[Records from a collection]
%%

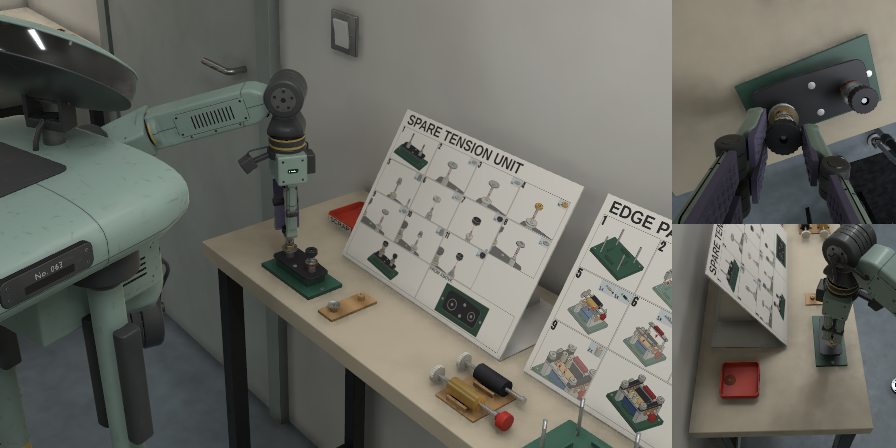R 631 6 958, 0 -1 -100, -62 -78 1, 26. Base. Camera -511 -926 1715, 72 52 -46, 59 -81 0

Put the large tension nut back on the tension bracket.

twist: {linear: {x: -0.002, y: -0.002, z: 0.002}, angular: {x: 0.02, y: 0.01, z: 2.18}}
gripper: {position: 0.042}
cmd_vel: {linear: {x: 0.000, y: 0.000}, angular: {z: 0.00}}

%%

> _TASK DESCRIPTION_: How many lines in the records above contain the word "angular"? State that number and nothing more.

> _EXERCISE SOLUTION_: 2